This week has been strange in a number of ways. Through my Eyes. Again. is assuredly not my first attempt at writing a novel (that was at age ten), but it is the first time I have finished one, which is quite special, whatever the merits or otherwise of the object itself.
Now, you might be thinking that finishing is a function of having vast expanses of time as a result of the Covid-19 lockdown, but that is not the case: in real life, I am in my eleventh year as a senior Maths/Physics teacher, currently grappling with the vicissitudes of remote learning. I have been up to my eyeballs (and beyond) re-jigging learning materials and using the Internet to try and help my students learn the material and provide them with meaningful feedback, whilst we cope with their flaky internet connections, unreliable computers and understandable engagement lapses - all conducted from my 160-year-old family heirloom dining table, whilst fending off two affectionate ginger cats that want to be part of things. (I have introduced them to my students as my teaching assistants.)

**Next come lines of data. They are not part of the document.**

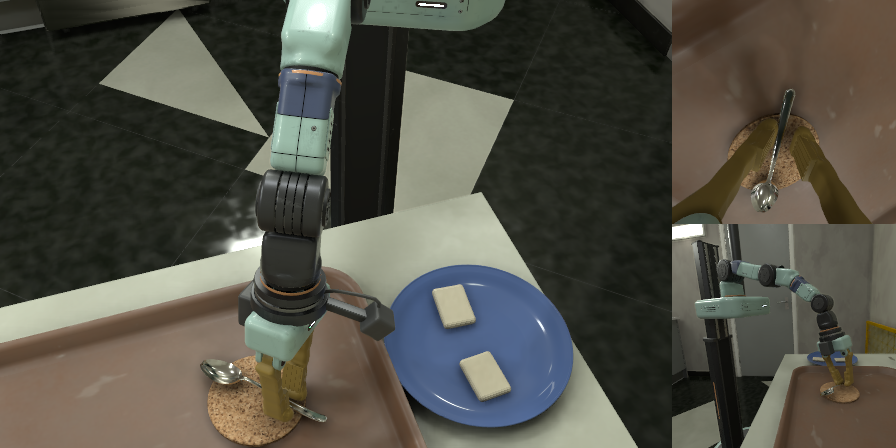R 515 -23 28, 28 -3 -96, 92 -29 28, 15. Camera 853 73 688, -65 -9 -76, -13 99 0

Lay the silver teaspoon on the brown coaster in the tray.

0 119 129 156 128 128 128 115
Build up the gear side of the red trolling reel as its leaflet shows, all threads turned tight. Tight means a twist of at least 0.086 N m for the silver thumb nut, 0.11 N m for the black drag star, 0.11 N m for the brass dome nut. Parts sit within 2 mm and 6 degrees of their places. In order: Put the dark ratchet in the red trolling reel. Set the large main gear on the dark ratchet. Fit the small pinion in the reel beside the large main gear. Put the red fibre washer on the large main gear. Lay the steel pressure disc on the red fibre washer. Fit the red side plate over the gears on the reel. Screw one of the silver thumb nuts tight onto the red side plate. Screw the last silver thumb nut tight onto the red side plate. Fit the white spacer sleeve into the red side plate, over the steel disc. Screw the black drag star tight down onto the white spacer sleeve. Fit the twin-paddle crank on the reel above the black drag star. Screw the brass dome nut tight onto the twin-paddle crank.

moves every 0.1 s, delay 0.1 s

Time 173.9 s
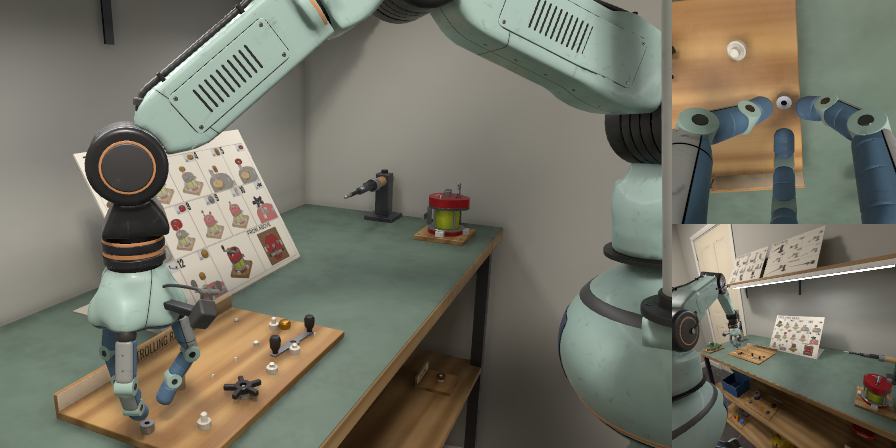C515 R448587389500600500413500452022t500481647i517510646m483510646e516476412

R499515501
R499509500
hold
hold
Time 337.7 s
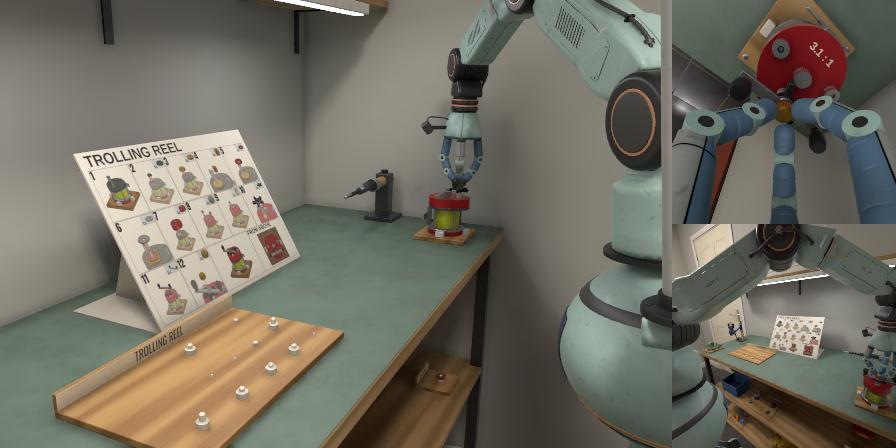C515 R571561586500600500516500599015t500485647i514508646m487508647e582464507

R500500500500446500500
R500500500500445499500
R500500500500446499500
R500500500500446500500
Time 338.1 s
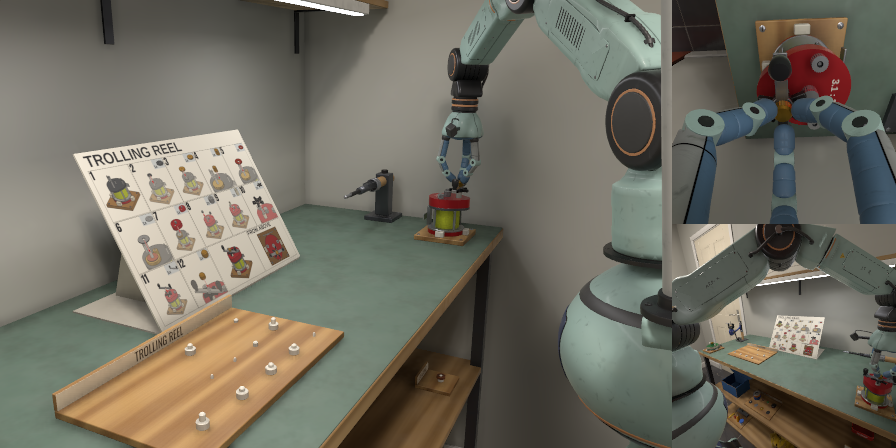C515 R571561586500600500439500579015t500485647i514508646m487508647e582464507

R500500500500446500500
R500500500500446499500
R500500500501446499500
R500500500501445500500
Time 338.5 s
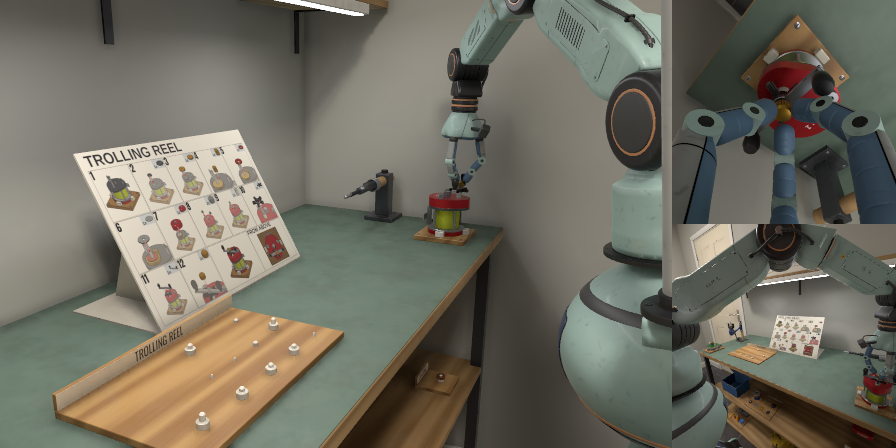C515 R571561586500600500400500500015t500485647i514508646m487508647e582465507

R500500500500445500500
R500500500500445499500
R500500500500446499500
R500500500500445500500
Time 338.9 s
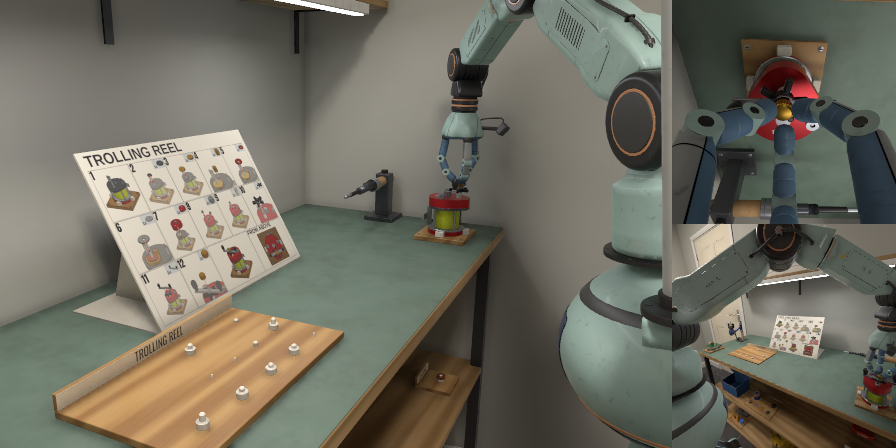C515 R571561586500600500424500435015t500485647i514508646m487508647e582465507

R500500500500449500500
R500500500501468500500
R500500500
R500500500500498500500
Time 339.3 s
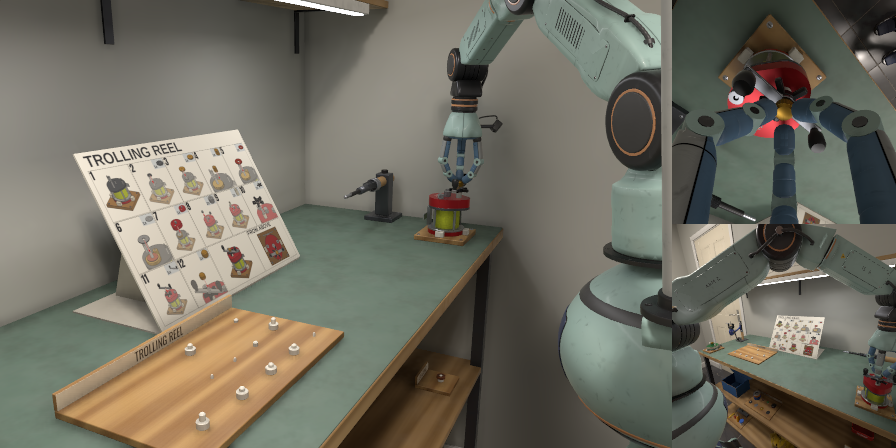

So, writing time during these last few weeks has been in short supply. The end of TMEA has been in sight for a couple of months but getting there took me longer than I had expected for a couple of reasons that have nothing to do with the pandemic.
First, there were scenes that I had not expected that demanded to be included - and from that you can understand that my initial planning of TMEA was, to be polite, rudimentary. So as opposed to ending in chapter eighteen, the story ballooned to nineteen chapters. Indeed, at times, it felt that the end was receding as fast as I wrote.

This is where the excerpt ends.